Lecture 7 - Linear Regression Flashcards
What is linear regression?
Is a straightforward approach for predicting a quantitative response Y on the basis of a single predictor variable, X.
What is B0 in Y = B0 + B1X?
B0 is the bias term.
B0 and B1 are refered to what?
What can we do if we have these values?
These are called the coefficients or parameters of the model.
With them we can predict y or unknown values of x.
How does linear regression work?
We want to obtain values of the coefficients so that the linear model “fits the data well”. This is the line that follows the shape of the training data.

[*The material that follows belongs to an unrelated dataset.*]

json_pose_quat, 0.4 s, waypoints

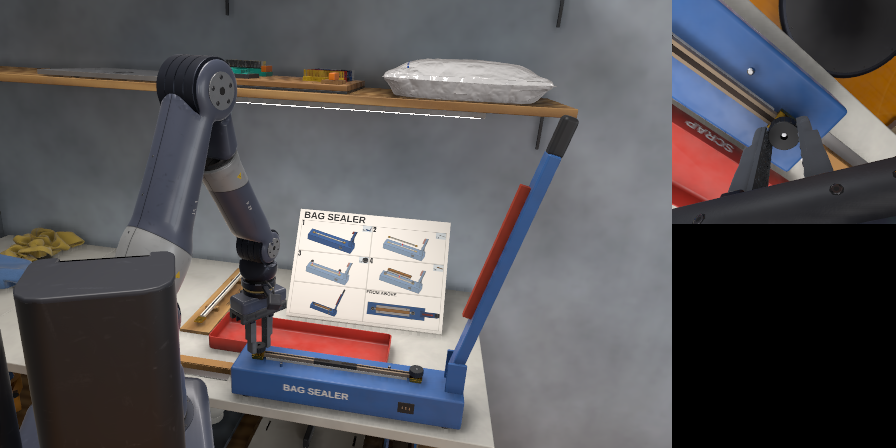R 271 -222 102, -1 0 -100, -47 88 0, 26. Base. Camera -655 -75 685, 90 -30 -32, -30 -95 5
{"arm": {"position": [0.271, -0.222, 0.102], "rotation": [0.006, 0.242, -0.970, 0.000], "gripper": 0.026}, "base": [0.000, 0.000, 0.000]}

What process do we use in linear regression?
Define Closeness
Define Search procedure for the best fit.
How do we define “close”?
By measuring what is called the least squares criterion.
What is the residual (in linear regression)?

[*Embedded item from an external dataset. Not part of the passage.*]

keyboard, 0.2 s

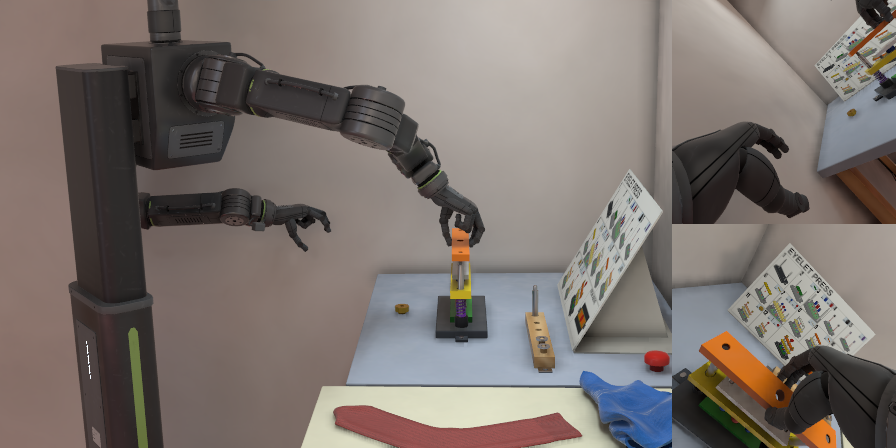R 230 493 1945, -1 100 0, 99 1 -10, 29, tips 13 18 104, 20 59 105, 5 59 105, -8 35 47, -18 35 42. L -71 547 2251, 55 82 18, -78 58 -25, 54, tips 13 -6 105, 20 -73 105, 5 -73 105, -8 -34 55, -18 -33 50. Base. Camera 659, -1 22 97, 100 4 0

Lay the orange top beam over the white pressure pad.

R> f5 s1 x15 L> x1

It is the difference between what the current model gives us and the “right” answer.
What is the residual sum of squares (RSS)?

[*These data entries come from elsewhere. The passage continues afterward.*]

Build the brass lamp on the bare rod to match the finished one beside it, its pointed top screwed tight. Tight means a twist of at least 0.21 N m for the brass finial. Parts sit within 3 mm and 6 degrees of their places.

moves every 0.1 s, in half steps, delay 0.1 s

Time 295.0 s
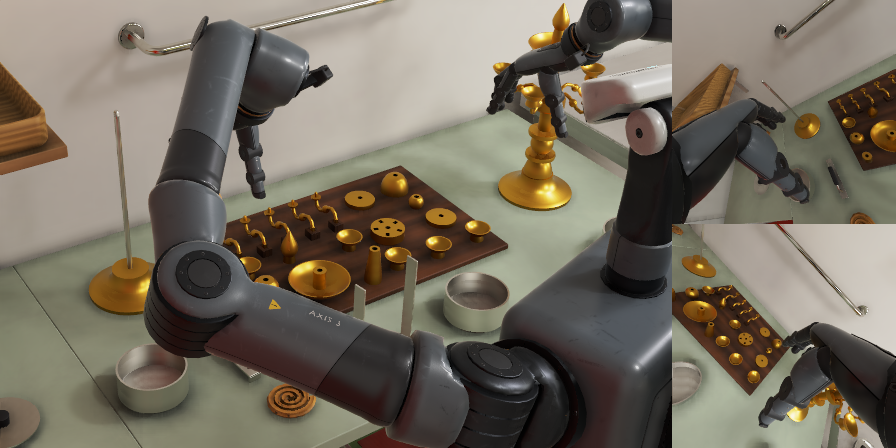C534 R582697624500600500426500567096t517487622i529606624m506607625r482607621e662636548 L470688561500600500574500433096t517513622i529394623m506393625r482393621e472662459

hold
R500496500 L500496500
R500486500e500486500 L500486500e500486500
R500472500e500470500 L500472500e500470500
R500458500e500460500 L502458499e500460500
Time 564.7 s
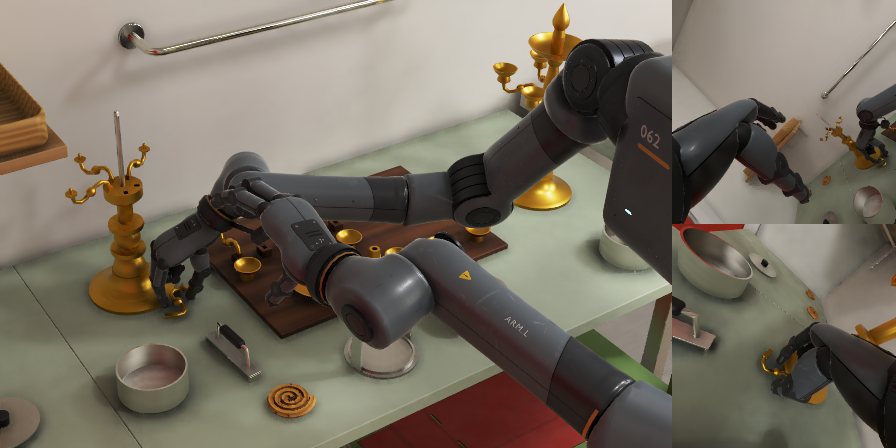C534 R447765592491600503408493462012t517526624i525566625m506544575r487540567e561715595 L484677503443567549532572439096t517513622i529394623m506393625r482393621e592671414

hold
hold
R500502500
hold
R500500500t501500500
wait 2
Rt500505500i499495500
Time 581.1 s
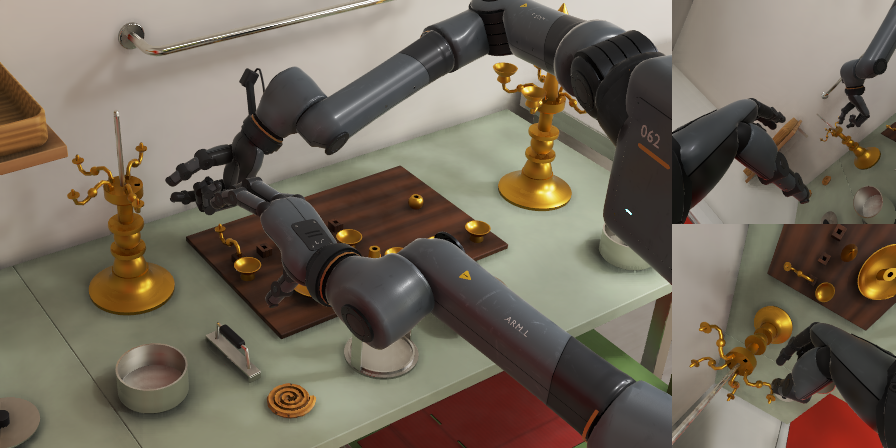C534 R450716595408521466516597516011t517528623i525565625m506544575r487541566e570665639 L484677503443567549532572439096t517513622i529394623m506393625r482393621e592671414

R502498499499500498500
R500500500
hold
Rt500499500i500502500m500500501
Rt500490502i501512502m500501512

It is the sum of the squares of the residuals.
What is the closet match?
It is the minimum value of RSS.
What are we trying to find with the RSS?
The lowest possible value.
What is the residual sum of squares (RSS)?
It is the “cost”
How do we find the gradient?
By calculating derivatives
Is the continuous function of gradient decent convex or concave?
It is convex so we can find a minimum. (may not be best solution but is the best the model can do.)